Mr. Bishop only said, taking out his watch—
“By Jove! I have only time to catch the car. Goodbye, dear.” Pressing a hearty kiss on her soft cheek, he rushed down the stairs and out of the house.
There was quite a little romance about this young couple, which I will relate here, that those who may follow the young wife’s trials and triumphs may understand some that she had to fear. Harry Bishop was the son of a prosperous merchant, who, as is the fashion in this America of ours, lived almost like a prince on the profits of his business, but, as his family was large, and his wife ambitious and extravagant, it was not very certain that he would be able to provide a fortune for each of his children. For this reason he and Mrs. Bishop were anxious that those children should marry money.
When Harry declared his intention of marrying, instead of the rich Miss Vanderpool his mother had looked out for him, pretty, penniless Molly Marsh, the anger and disappointment at home had been very great, and although it is not the fashion in this country to cast off the sons and daughters who make rash marriages, they did the next thing to it,—they disapproved so strongly that Molly rarely visited the grand home Harry had given up to marry her, and Harry’s father in his anger had said:
“Do you remember, sir, that your paltry salary wouldn’t pay the rent of a house in a decent location? and you propose to keep a wife on it! One thing you may be sure, ‘as you make your bed so you must lie,’ and when you have a mass of unpaid bills, you mustn’t look to me to pay ’em.”

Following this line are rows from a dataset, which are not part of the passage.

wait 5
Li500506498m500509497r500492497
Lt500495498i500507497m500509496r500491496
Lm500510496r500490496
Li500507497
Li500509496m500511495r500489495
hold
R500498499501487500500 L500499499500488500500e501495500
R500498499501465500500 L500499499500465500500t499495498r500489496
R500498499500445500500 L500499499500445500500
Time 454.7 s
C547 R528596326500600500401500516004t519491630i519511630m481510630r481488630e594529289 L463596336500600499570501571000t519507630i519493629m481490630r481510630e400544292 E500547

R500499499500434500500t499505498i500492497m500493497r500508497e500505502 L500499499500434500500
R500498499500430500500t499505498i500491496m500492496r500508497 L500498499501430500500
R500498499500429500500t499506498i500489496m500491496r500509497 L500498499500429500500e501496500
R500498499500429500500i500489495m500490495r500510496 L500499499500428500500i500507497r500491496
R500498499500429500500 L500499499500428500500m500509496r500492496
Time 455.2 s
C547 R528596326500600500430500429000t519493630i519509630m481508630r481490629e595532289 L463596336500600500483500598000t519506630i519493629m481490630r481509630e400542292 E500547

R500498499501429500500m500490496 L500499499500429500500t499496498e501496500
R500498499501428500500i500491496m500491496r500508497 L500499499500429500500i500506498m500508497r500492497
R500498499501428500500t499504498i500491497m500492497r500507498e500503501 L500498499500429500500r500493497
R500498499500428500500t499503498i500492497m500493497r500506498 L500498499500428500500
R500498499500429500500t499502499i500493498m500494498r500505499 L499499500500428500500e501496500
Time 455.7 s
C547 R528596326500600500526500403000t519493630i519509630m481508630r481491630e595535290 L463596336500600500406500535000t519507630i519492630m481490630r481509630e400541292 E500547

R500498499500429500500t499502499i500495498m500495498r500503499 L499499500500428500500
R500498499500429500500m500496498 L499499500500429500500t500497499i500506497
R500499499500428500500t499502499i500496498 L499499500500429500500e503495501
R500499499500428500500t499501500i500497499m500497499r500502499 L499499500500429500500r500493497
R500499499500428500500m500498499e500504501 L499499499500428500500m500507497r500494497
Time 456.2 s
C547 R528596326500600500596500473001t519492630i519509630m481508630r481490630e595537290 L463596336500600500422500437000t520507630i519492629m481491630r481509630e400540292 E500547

“I never will, sir. I am sorry for Molly’s sake you take it like this, but I hope in time you will see that I am right to choose happiness instead of riches.”
And then Harry’s mother had pictured the sordid home kept on $100 a month, and derisively asked if he supposed he would be happy after the honeymoon was over, eating common coarse food in a shabby little dining-room.
“The idea of it! You are the last person, Harry, to content yourself in that way. Why, you criticise even my cook; how will you do with no cook at all?”
“I shouldn’t criticise, dear mother, if you did the cooking.”
They had been married a year now, and Molly and Harry paid rare visits to his father’s house, and she, poor young wife, was made to feel how much her husband had sacrificed for her, and she knew, good as Harry was, he would be rather exacting in his own home; that, though for love of her he might not express himself, small deficiencies would jar on him, and that in beginning to keep house she would be undertaking a great deal.